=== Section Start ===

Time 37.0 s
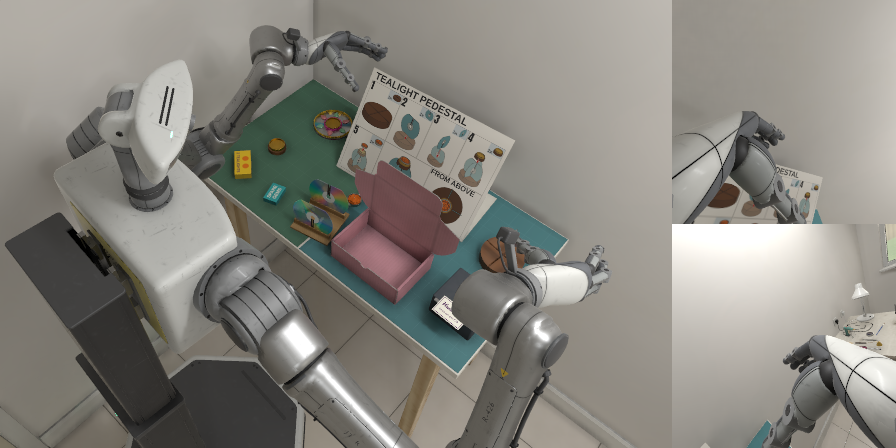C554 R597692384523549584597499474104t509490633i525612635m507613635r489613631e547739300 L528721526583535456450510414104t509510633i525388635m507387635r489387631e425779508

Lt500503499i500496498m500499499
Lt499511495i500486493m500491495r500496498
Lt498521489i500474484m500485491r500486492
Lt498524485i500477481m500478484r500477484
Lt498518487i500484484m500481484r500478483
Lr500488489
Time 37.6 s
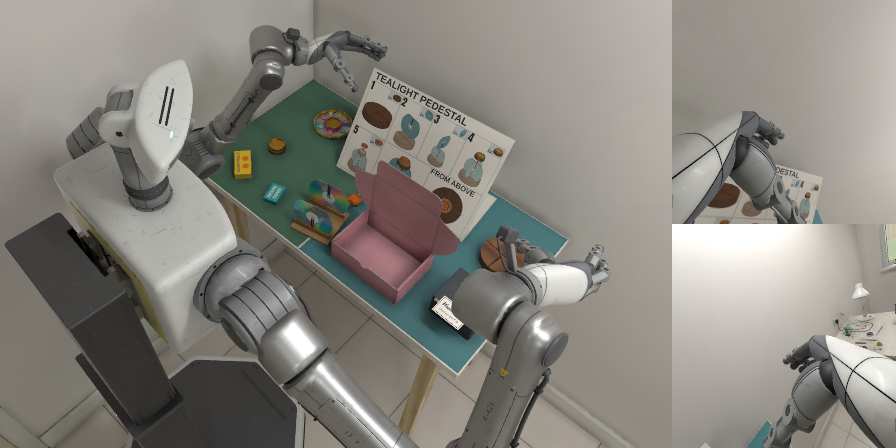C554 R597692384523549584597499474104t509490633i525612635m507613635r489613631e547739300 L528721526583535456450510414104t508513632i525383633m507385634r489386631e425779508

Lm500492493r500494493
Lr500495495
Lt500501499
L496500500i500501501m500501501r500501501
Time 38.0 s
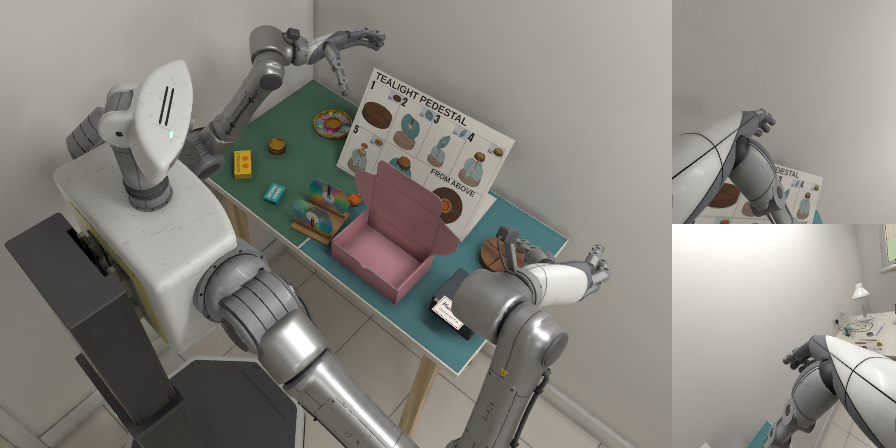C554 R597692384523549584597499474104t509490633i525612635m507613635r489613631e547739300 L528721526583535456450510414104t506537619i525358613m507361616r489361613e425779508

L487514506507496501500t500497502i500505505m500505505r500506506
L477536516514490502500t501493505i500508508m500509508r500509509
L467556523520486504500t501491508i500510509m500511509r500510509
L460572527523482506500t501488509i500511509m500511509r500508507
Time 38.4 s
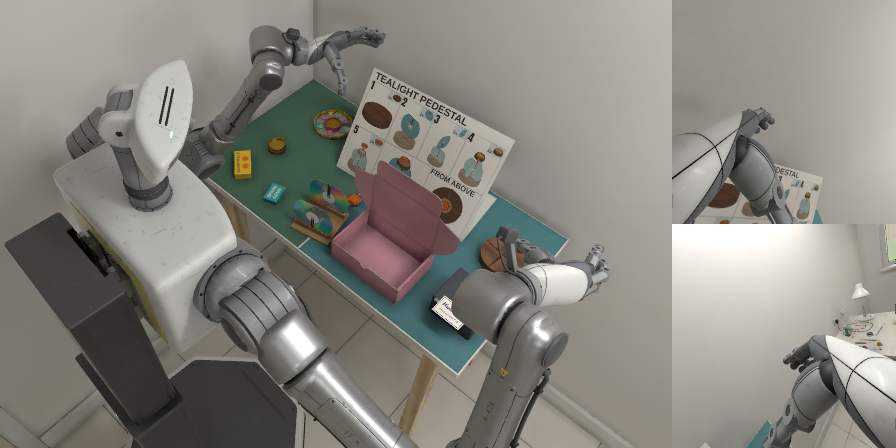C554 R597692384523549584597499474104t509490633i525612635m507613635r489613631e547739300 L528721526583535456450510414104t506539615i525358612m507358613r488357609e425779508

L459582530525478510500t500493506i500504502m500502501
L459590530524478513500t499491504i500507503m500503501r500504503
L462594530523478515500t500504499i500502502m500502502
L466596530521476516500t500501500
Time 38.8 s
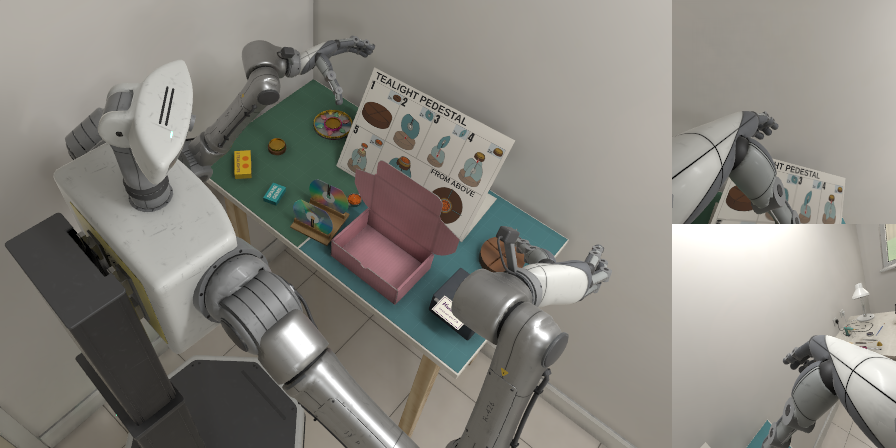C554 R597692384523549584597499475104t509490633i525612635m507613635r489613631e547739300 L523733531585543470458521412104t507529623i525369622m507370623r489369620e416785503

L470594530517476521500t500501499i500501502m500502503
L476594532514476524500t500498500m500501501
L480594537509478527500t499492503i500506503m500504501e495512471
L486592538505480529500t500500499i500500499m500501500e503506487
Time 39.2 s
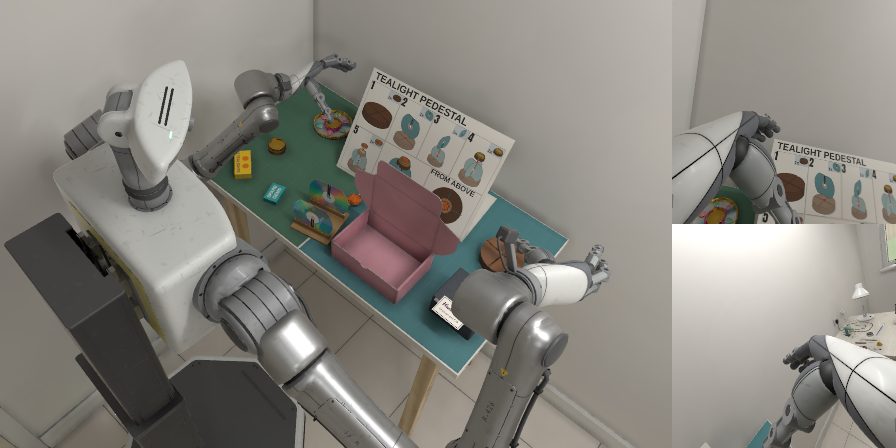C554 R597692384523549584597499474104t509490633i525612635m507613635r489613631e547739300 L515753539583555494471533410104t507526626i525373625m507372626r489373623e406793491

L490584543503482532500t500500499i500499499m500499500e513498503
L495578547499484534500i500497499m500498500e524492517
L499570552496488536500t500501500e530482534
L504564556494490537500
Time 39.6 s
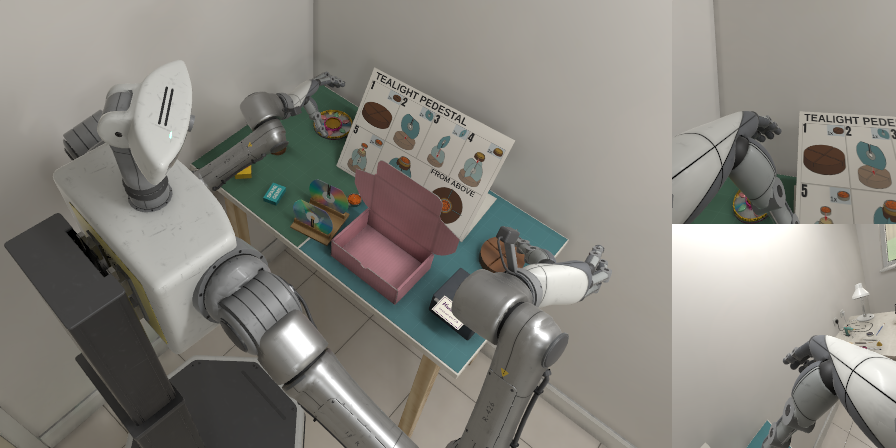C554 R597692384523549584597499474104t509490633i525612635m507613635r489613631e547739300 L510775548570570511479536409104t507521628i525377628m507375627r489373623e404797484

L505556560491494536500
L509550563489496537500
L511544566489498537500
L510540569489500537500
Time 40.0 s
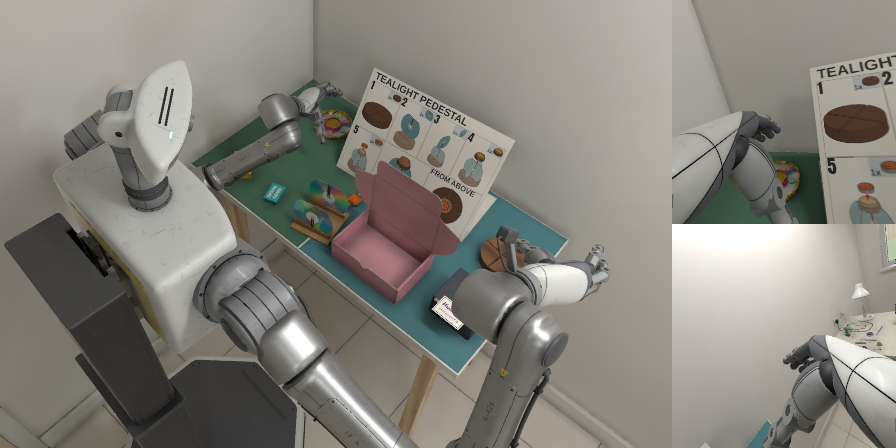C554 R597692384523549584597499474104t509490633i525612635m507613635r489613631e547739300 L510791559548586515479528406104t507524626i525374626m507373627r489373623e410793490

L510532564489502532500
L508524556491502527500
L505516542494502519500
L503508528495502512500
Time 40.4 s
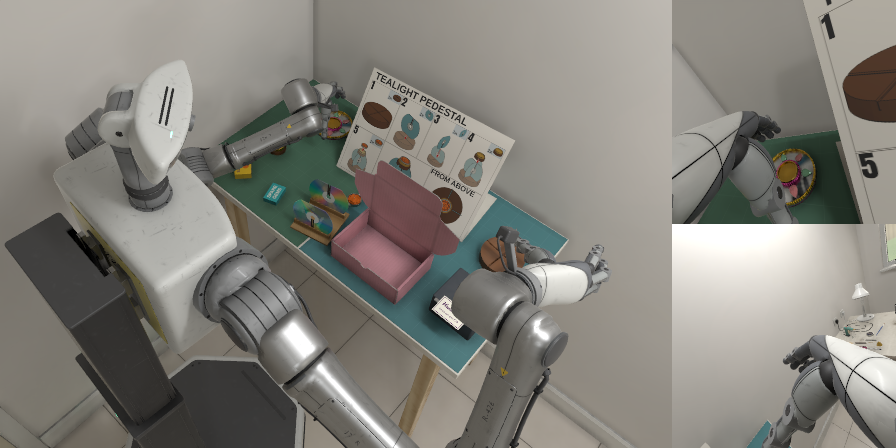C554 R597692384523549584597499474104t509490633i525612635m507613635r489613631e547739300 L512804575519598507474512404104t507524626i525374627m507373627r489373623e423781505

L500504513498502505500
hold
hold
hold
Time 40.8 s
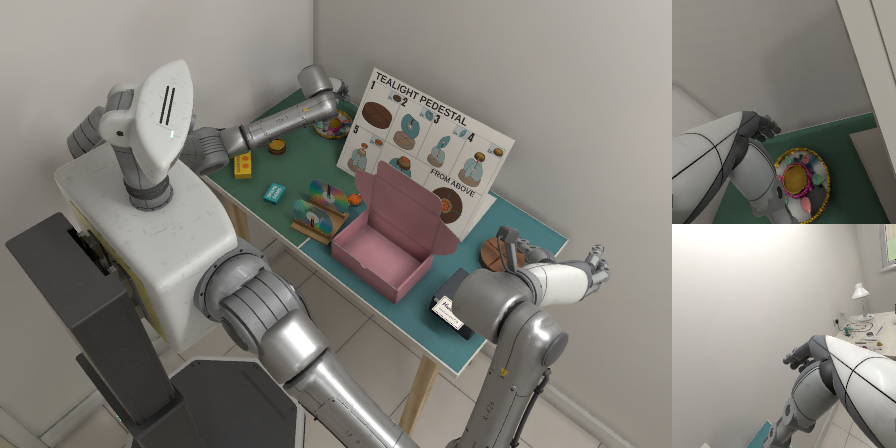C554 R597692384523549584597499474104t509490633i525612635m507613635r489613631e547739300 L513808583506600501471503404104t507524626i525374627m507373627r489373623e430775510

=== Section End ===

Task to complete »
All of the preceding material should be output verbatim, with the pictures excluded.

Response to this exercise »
Time 37.0 s
C554 R597692384523549584597499474104t509490633i525612635m507613635r489613631e547739300 L528721526583535456450510414104t509510633i525388635m507387635r489387631e425779508

Lt500503499i500496498m500499499
Lt499511495i500486493m500491495r500496498
Lt498521489i500474484m500485491r500486492
Lt498524485i500477481m500478484r500477484
Lt498518487i500484484m500481484r500478483
Lr500488489
Time 37.6 s
C554 R597692384523549584597499474104t509490633i525612635m507613635r489613631e547739300 L528721526583535456450510414104t508513632i525383633m507385634r489386631e425779508

Lm500492493r500494493
Lr500495495
Lt500501499
L496500500i500501501m500501501r500501501
Time 38.0 s
C554 R597692384523549584597499474104t509490633i525612635m507613635r489613631e547739300 L528721526583535456450510414104t506537619i525358613m507361616r489361613e425779508

L487514506507496501500t500497502i500505505m500505505r500506506
L477536516514490502500t501493505i500508508m500509508r500509509
L467556523520486504500t501491508i500510509m500511509r500510509
L460572527523482506500t501488509i500511509m500511509r500508507
Time 38.4 s
C554 R597692384523549584597499474104t509490633i525612635m507613635r489613631e547739300 L528721526583535456450510414104t506539615i525358612m507358613r488357609e425779508

L459582530525478510500t500493506i500504502m500502501
L459590530524478513500t499491504i500507503m500503501r500504503
L462594530523478515500t500504499i500502502m500502502
L466596530521476516500t500501500
Time 38.8 s
C554 R597692384523549584597499475104t509490633i525612635m507613635r489613631e547739300 L523733531585543470458521412104t507529623i525369622m507370623r489369620e416785503

L470594530517476521500t500501499i500501502m500502503
L476594532514476524500t500498500m500501501
L480594537509478527500t499492503i500506503m500504501e495512471
L486592538505480529500t500500499i500500499m500501500e503506487
Time 39.2 s
C554 R597692384523549584597499474104t509490633i525612635m507613635r489613631e547739300 L515753539583555494471533410104t507526626i525373625m507372626r489373623e406793491

L490584543503482532500t500500499i500499499m500499500e513498503
L495578547499484534500i500497499m500498500e524492517
L499570552496488536500t500501500e530482534
L504564556494490537500
Time 39.6 s
C554 R597692384523549584597499474104t509490633i525612635m507613635r489613631e547739300 L510775548570570511479536409104t507521628i525377628m507375627r489373623e404797484

L505556560491494536500
L509550563489496537500
L511544566489498537500
L510540569489500537500
Time 40.0 s
C554 R597692384523549584597499474104t509490633i525612635m507613635r489613631e547739300 L510791559548586515479528406104t507524626i525374626m507373627r489373623e410793490

L510532564489502532500
L508524556491502527500
L505516542494502519500
L503508528495502512500
Time 40.4 s
C554 R597692384523549584597499474104t509490633i525612635m507613635r489613631e547739300 L512804575519598507474512404104t507524626i525374627m507373627r489373623e423781505

L500504513498502505500
hold
hold
hold
Time 40.8 s
C554 R597692384523549584597499474104t509490633i525612635m507613635r489613631e547739300 L513808583506600501471503404104t507524626i525374627m507373627r489373623e430775510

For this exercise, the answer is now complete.